Я стал восторженным последователем теории самоуничтожения и мечтал умереть на поле боя какой-нибудь необычной смертью, причем желательно как можно скорее. Военное кладбище было для меня тогда чем-то наподобие престижного жилого района, в котором я страстно желал поселиться. Мертвая тишина, царившая среди ухоженных мраморных надгробий, делала это место в моих глазах особенно привлекательным. Мне нравилось, что ни один из жильцов, поселившихся в этих мраморных, предоставленных государством квартирах, никогда никуда не переезжал. Это свидетельствовало о том, что здешние обитатели были полностью всем довольны.
Патриотическая смерть во имя государства, о которой я постоянно грезил, казалась мне, помимо всего прочего, своеобразным приютом и избавлением. Я считал, что она освободит меня от бремени земных обязательств и от участия в построении нового общества. С самых ранних лет все окружавшие меня — начиная с родителей и кончая школьными учителями — постоянно твердили, что нам выпало необыкновенное счастье жить в историческую эпоху и быть свидетелями того, как двухтысячелетняя мечта нашего народа становится реальностью. Но если, думал я, мы действительно живем в историческую эпоху, значит, свершающаяся вокруг меня история представляет собой неотъемлемую часть меня самого, точно так же как я являюсь неотъемлемой частью истории. И если я хочу вписать свое имя в летопись человечества, то должен совершить нечто грандиозное. Между тем ничего более грандиозного, чем принести себя в жертву во имя истории, я представить себе не мог. Смерть казалась мне тогда единственным способом заключения союза с вечностью, и мысль о том, что я погибну в самом расцвете лет, наполняла невероятным счастьем каждую клеточку моего тела.
С юных лет мои неукротимые бушующие чресла причиняли мне ужасные страдания. Каждое утро, читая в постели утреннюю молитву, я судорожно сжимался, чувствуя, как болтающийся между ног подсвечник любви вздымается вверх, словно обелиск, высоко подбрасывает одеяло и накрывает меня своей огромной тенью. Я просыпался, сгорая от вожделения и обливаясь горячим потом. Перед самым пробуждением я видел во сне полнотелых, пышных женщин с голыми задницами. Вертя своими обнаженными, огромными, как арбузы, ягодицами, они влезали на высокие стремянки, а я, глядя на них жадным взором снизу вверх, вылизывал глазами их колыхающиеся жирные складки, тянулся губами к их нежной коже и орошал постель клейкой желтоватой жидкостью своей бьющей ключом юности.

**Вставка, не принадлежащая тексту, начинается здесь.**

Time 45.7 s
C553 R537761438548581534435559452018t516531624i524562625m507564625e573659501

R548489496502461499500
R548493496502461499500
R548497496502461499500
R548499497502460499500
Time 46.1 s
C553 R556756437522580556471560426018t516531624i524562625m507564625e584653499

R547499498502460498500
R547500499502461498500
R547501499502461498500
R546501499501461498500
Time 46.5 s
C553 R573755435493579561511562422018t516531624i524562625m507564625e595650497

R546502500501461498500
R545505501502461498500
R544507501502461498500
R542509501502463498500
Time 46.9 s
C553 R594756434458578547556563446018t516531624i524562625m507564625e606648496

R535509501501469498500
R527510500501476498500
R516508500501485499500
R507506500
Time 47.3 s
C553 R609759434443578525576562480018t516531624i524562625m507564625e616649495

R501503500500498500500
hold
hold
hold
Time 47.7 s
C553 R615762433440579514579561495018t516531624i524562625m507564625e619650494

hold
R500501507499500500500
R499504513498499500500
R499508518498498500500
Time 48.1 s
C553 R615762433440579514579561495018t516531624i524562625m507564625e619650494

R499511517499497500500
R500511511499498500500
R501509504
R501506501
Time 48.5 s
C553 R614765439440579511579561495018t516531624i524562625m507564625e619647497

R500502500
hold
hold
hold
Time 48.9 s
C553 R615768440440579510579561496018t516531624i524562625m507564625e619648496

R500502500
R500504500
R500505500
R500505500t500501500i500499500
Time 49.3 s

В те дни я готов был принести себя в жертву любой самке, которая попадалась у меня на пути. Я страстно желал вдохнуть легендарный аромат женских гениталий. Я хотел узнать, какова на вкус та заветная жидкость, от которой простыни начинают пахнуть морем и крабами. Я вожделел любую женщину, какую только судьба готова была мне послать. Голод на женщин всецело поработил меня, и я ничего не мог с этим поделать. Я хотел вернуть свой долг Творцу полностью и готов был полюбить любую женщину на земном шаре, будь она молодая, средних лет или дряхлая старуха, умная, дура или круглая идиотка.
В те годы похоть бушевала во мне так сильно, что на переменках мне приходилось убегать из школы домой, дабы излить накопившуюся жидкость. Я мастурбировал постоянно и до полного изнеможения. В особенности после того, как обнаружил в библиотеке своего отца несколько немецких журнальчиков.
Мой отец, инженер Стафф, не испытывал никакого интереса не только к немецкой музыке или немецкой философии, но даже к немецкой еде. В немецкой культуре его интересовала только порнографическая макулатура. В этом выражался его бунт против моего деда, который, судя по всему, был отцом-деспотом и которого папаша откровенно презирал. Все богатство немецкой культуры сводилось для моего папеньки к фотографиям обнаженных клиторов.
Познакомившись с содержимым скудной библиотеки отца, я уже тогда пришел к выводу, что уроженки Германии любят свои женские прелести даже больше, чем их любят немецкие мужчины. На страницах всех этих журналов немки широко раздвигали ноги и выставляли свои драгоценные жемчужины напоказ с такой гордостью, как будто поднимали знамя борьбы за свободу и равноправие. Обливаясь липким потом, я сладострастно их разглядывал, разговаривал с ними, и у меня было ощущение, что я совершаю ужасное преступление.
Немки, понял я тогда, существа бескомпромиссные. Они не готовы отказаться от того малого, что им причитается, даже если вокруг идет Вторая мировая война и самолеты союзной авиации сбрасывают им на головы бомбы. Немцам, как я теперь понимаю, действительно есть чем гордиться. Но не тем, что Дрезден не был разрушен до основания, а скорее тем, что даже в самые тяжелые дни войны в немецком тылу не переставали трахаться ни на секунду.